Why the Portsmouth School Department is bracing for a 'tough budget year'

PORTSMOUTH – In the first half of a marathon Town Council session on Monday Superintendent Thomas Kenworthy and Town Administrator Rich Rainer gave a side-by-side presentation of the town of Portsmouth’s municipal and school district budgets and legislative priorities for 2023.

The municipality and school department budgets and legislative priorities overlapped at certain points, and state Sen. Linda Ujifusa, state reps. Terri Cortvriend and Michelle McGaw were all in attendance as Rainer delivered the dour conclusion of his matter-of-fact presentation, telling the council and the public audience:

“Getting hit by high inflation, the loss of significant aid to the town, and priorities that just keep piling up: it is going to be an extremely difficult budget year. We will do our best to keep the rates reasonable, but I’m not going to offer any false hopes. This is going to be a tough budget year.”

State cutting aid to Portsmouth school department budget by over $275,000 in 2023

In a RIDE table showing the governor’s recommended education aid to every town for Fiscal 2024, Portsmouth’s formula aid, group home aid and high-cost special education aid are all being cut. In total, figuring in a few other categories which have been cut including one called a “non-public transportation offset,” Portsmouth stands to lose $275,031 in state funding for its school department.

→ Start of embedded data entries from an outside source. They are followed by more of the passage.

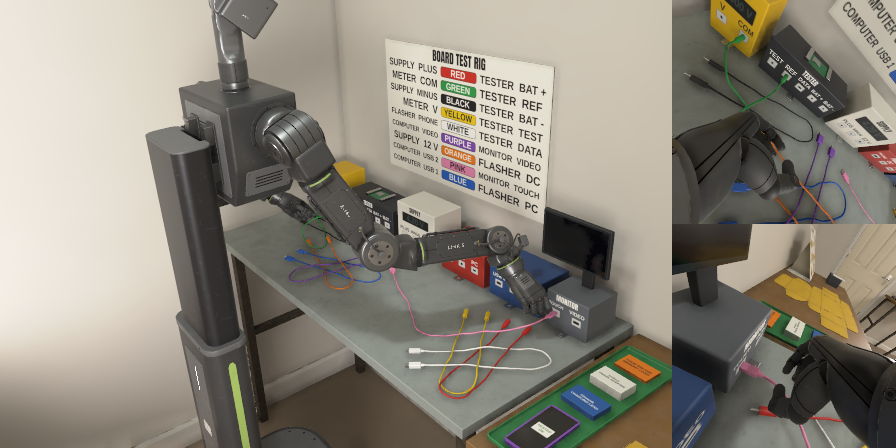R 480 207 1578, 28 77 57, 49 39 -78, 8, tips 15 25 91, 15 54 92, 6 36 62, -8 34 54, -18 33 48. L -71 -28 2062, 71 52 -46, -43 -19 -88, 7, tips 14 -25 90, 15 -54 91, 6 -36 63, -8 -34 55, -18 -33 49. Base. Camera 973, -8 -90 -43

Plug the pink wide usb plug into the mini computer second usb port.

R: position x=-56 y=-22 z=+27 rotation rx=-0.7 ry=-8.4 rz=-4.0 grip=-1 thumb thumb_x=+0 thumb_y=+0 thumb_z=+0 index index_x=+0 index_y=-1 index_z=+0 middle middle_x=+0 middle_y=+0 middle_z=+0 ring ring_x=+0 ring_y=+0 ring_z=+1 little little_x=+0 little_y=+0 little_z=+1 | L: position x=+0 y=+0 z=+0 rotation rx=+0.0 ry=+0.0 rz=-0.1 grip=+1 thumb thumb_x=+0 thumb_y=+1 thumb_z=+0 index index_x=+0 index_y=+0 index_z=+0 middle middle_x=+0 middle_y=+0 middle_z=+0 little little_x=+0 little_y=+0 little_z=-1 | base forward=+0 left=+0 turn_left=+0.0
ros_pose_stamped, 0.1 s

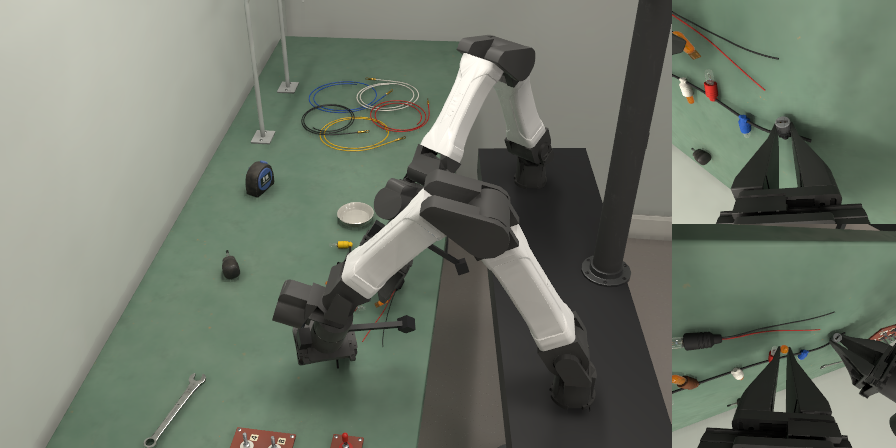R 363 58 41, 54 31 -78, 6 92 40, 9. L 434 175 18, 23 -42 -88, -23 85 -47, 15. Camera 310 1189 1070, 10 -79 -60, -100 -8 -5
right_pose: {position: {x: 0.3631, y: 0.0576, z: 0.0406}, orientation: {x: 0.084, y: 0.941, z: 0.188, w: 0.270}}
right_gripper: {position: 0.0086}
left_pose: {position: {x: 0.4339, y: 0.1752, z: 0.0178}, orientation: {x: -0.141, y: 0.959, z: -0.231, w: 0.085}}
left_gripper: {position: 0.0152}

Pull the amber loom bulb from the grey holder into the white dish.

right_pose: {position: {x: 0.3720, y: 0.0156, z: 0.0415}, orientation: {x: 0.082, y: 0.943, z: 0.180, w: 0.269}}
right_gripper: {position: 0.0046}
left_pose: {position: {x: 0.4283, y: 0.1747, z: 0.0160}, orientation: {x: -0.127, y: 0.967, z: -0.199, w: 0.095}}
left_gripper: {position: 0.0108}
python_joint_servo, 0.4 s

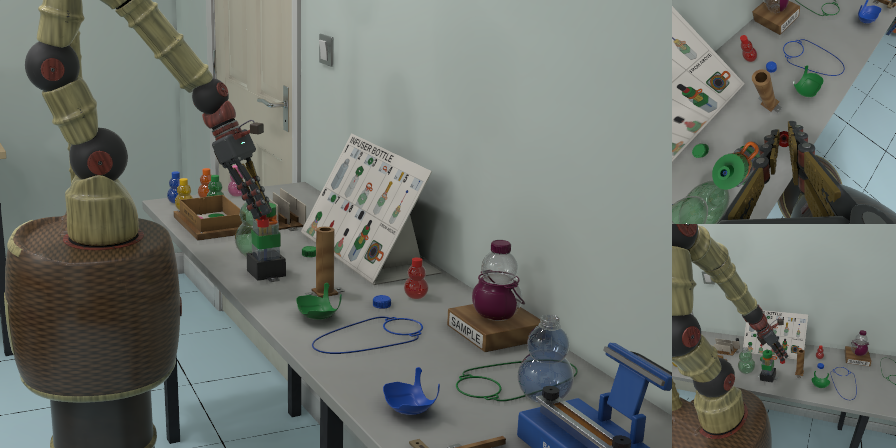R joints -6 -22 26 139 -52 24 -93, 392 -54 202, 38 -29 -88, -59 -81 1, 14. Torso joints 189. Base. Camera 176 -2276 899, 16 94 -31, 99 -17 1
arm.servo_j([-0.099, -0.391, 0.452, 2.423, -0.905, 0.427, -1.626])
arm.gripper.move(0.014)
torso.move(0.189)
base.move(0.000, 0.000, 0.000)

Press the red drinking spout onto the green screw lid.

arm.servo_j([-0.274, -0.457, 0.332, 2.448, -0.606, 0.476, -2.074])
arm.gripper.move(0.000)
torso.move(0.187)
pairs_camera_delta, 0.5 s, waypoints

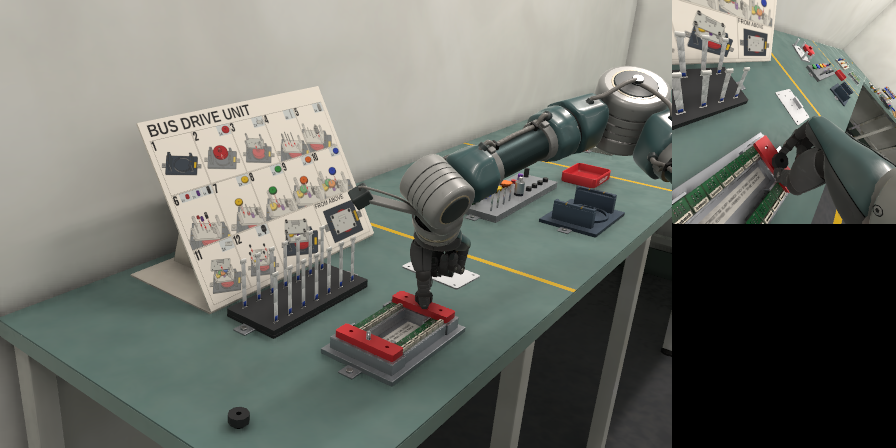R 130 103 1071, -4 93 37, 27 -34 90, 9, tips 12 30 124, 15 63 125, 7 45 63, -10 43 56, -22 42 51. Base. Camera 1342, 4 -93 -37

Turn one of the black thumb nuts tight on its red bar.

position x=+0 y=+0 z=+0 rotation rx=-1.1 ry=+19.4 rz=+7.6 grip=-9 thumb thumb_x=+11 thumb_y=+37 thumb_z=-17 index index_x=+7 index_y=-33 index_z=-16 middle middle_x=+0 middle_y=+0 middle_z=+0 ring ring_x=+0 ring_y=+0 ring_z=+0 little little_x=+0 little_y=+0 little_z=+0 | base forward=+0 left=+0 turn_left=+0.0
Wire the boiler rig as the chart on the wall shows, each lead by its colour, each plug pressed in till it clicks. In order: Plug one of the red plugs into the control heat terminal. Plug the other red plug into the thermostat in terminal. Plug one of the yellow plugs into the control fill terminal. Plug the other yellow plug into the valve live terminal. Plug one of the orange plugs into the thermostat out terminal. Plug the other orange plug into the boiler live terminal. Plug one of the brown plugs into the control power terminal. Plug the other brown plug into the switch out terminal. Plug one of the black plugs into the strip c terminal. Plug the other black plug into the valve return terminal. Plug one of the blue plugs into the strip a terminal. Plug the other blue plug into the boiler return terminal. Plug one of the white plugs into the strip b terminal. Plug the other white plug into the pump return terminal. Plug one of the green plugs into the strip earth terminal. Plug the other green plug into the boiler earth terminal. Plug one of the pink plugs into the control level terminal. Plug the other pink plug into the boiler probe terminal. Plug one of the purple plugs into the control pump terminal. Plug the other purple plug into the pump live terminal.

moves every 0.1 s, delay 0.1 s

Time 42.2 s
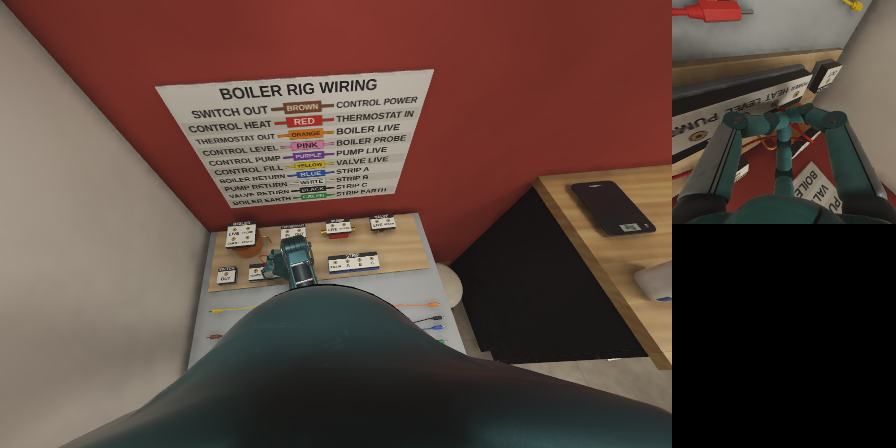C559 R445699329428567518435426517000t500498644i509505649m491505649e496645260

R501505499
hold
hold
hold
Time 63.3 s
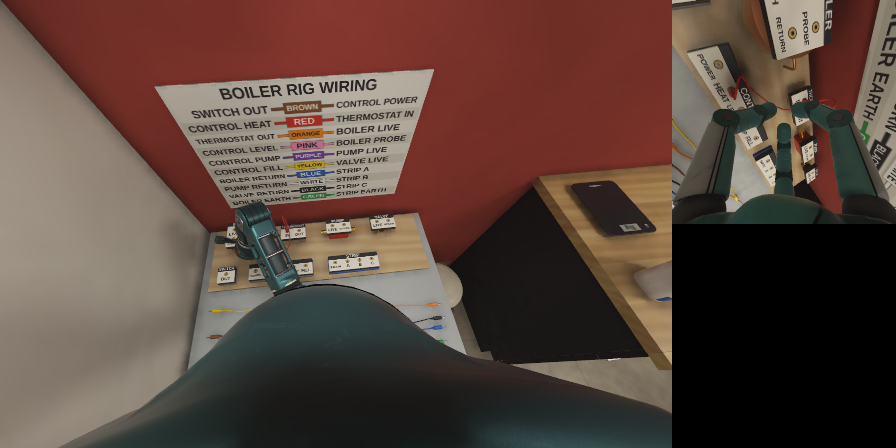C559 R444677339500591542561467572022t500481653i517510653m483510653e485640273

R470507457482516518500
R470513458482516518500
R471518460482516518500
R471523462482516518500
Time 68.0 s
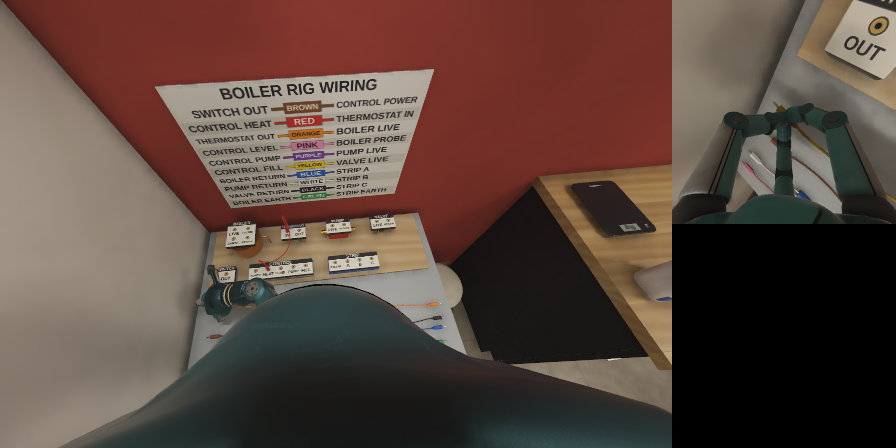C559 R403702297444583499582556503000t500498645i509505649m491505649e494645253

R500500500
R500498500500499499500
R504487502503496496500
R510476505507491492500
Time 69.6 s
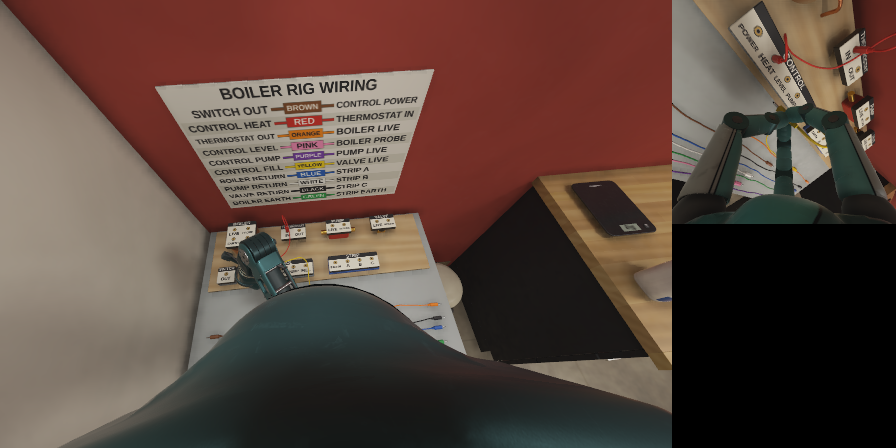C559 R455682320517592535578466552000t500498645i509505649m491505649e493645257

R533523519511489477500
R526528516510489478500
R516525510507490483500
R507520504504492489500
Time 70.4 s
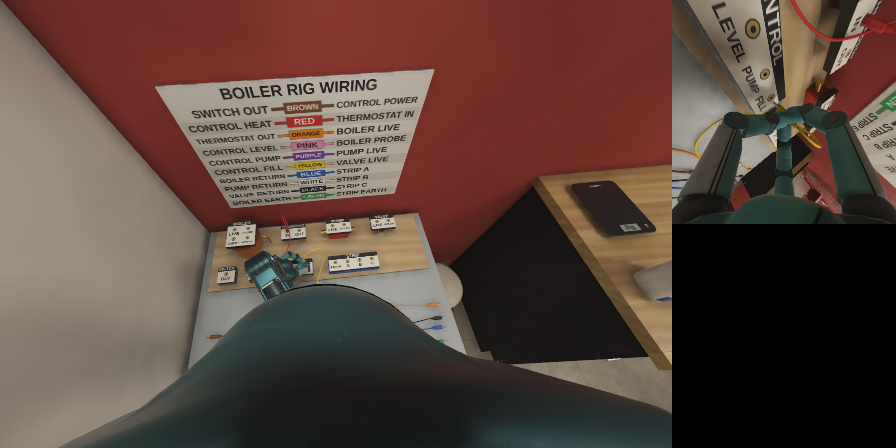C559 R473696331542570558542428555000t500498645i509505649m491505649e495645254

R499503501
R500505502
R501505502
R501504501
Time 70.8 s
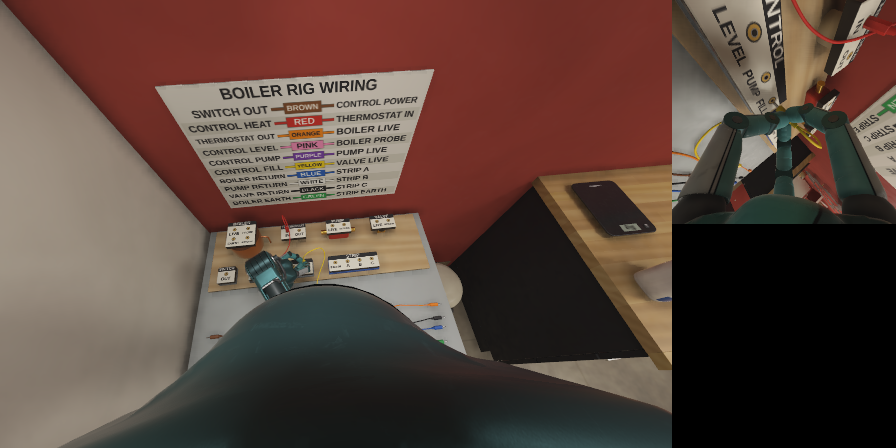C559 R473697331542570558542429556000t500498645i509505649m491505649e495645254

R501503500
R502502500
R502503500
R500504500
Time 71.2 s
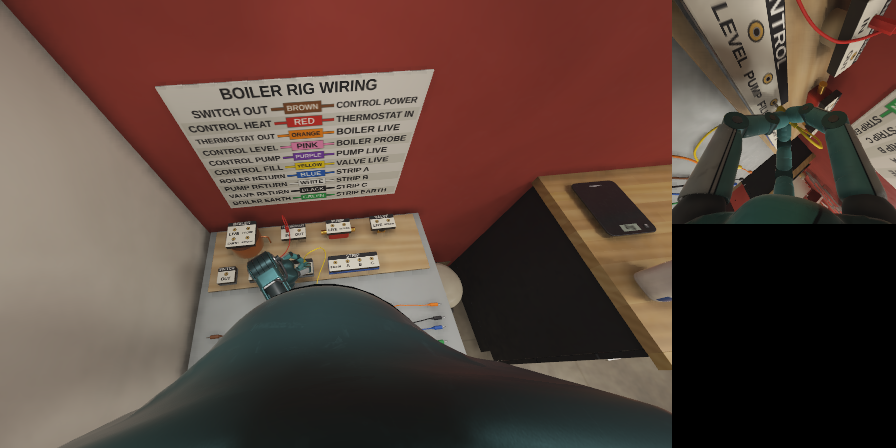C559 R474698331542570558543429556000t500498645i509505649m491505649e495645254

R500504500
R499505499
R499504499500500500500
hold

A student catches up to her classmates in the stairway at Hathaway Elementary School in Portsmouth.
A student catches up to her classmates in the stairway at Hathaway Elementary School in Portsmouth.

Kenworthy told The Daily News while Portsmouth has known since the school funding formula was last tweaked in 2010 that it would see its state aid reduced every year, this is the largest cut the department has had to swallow since joining the district in 2014.

He also explained that while Portsmouth did receive almost $17,688 in non-public transportation offset aid from the state last year and is not receiving any state aid in that category this year, that disbursement was something of a windfall which came after the FY23 budget had been finalized and approved. As a result, that line item does not figure as a loss in Portsmouth’s budgetary calculations, and the real loss the school department is dealing with as it calculates its next budget comes out to $257,145, the remainder of the total state aid cut less the transportation offset item.

At the Jan. 23 meeting, Kenworthy explained the biggest driver of aid reduction this year was an obscure fund category within the state funding formula for group home aid. According to the RIDE tables for enacted aid in 2023 and recommended aid in 2024, Portsmouth is losing $197,623 in group home aid, or about $16,468 per bed.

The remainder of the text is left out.